Effexor: Improve Diabetic Neuropathic PainThe drug Effexor (venlafaxine hydrochloride) was approved by the FDA in 1993 for the treatment of depression and anxiety. An extended-release once-daily dosing preparation, Effexor XR, received marketing clearance in 1997. Now Effexor XR is showing promise for ameliorating the symptoms of another disorder: diabetic neuropathy. The results of the study were reported at the 60th annual meeting of the American Diabetes Association in June 2000.

In doses ranging from 150-225 mg/day, Effexor XR had significantly higher analgesic response rates compared to placebo. The drug is manufactured by Wyeth-Ayerst Laboratories, a division of American Home Products.

Effexor: How It Works

Effexor is a serotonin and norepinephrine reuptake inhibitor. Both serotonin and norepinephrine are involved not only in mediation of mood but also perception of pain.
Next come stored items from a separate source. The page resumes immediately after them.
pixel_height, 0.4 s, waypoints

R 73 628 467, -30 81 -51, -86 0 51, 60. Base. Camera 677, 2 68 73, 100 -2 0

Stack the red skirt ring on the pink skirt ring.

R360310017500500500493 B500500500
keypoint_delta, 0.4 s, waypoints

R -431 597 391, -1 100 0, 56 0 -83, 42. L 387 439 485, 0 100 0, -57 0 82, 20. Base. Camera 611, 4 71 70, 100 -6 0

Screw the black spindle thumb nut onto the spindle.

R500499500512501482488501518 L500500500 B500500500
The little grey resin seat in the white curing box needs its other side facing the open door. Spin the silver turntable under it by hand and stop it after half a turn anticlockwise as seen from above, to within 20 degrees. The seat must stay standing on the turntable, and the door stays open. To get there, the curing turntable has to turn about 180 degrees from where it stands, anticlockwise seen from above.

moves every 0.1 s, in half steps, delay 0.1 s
Effexor: Clinical Study Results

Effexor: Improve Diabetic Neuropathic PainThe efficacy, safety, and tolerability of Effexor XR as a treatment for painful diabetic neuropathy were assessed in a double-blind, placebo-controlled, parallel-group multicenter study. A total of 244 patients age 18 or older with type 1 or type 2 diabetes were randomly assigned to receive treatment with Effexor XR 75 mg, 150-225 mg, or placebo for up to 6 weeks.

Primary efficacy was measured by patient self-rating assessments of pain intensity and pain relief using a Visual Analog Scale (VAS-PI and VAS-PR). Secondary efficacy was determined by patient self-ratings of pain relief on the Patient Global Rating of Pain Relief scale, and by investigator-rated assessments of pain on the Clinical Global Impressions Severity of Illness (CGI-S) and Clinical Global Impressions Global Improvement (CGI-I) scales.
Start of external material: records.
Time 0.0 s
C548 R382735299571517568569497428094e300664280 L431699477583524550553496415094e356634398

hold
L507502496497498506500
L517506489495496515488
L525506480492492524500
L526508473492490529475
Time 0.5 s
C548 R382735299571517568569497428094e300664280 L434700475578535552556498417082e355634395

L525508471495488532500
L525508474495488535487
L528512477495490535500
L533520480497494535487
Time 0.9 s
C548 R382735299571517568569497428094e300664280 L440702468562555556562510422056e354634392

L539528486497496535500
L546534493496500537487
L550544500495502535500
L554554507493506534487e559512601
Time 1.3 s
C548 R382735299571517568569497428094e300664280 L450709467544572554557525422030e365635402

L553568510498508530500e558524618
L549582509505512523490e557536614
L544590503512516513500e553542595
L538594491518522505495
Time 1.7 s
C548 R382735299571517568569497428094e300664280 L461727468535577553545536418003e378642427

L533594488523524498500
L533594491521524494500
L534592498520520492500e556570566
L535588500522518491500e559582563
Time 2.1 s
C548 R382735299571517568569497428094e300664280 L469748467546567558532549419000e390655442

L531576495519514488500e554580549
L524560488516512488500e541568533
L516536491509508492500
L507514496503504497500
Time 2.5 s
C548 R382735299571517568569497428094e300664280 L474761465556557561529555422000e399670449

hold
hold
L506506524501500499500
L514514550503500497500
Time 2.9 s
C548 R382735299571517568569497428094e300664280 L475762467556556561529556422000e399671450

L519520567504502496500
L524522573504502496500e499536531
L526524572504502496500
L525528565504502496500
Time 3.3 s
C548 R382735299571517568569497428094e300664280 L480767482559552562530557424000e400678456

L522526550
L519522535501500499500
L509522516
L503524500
On both primary outcome measures, Effexor XR 150-225 mg produced significantly greater pain relief at all evaluations compared with placebo. Effexor XR 75 mg produced significant pain relief, compared with placebo, on the VAS-PR scale at weeks 2, 3, and 5. Additionally, by week 6, 56% of patients treated with Effexor XR 150-225 mg experienced significantly lowered pain intensity, compared with 39% treated with Effexor XR 75 mg and 34% given a placebo.

On all secondary measures, similar statistical superiority over placebo was demonstrated for Effexor XR 150-225 mg. Since the presence of major depressive disorder was an exclusion criterion in the study, symptom improvement was attributed to analgesic, rather than an antidepressant, effect.

Effexor: Adverse Events

The most common adverse event associated with Effexor XR was nausea. Other side effects that may occur with use of Effexor XR include insomnia and nervousness, anorexia and weight loss, and sustained hypertension. Because Effexor XR may interact with monoamine oxidase inhibitors, it is recommended that it not be used in combination with these agents, or within at least 14 days of discontinuing treatment with an MAO inhibitor.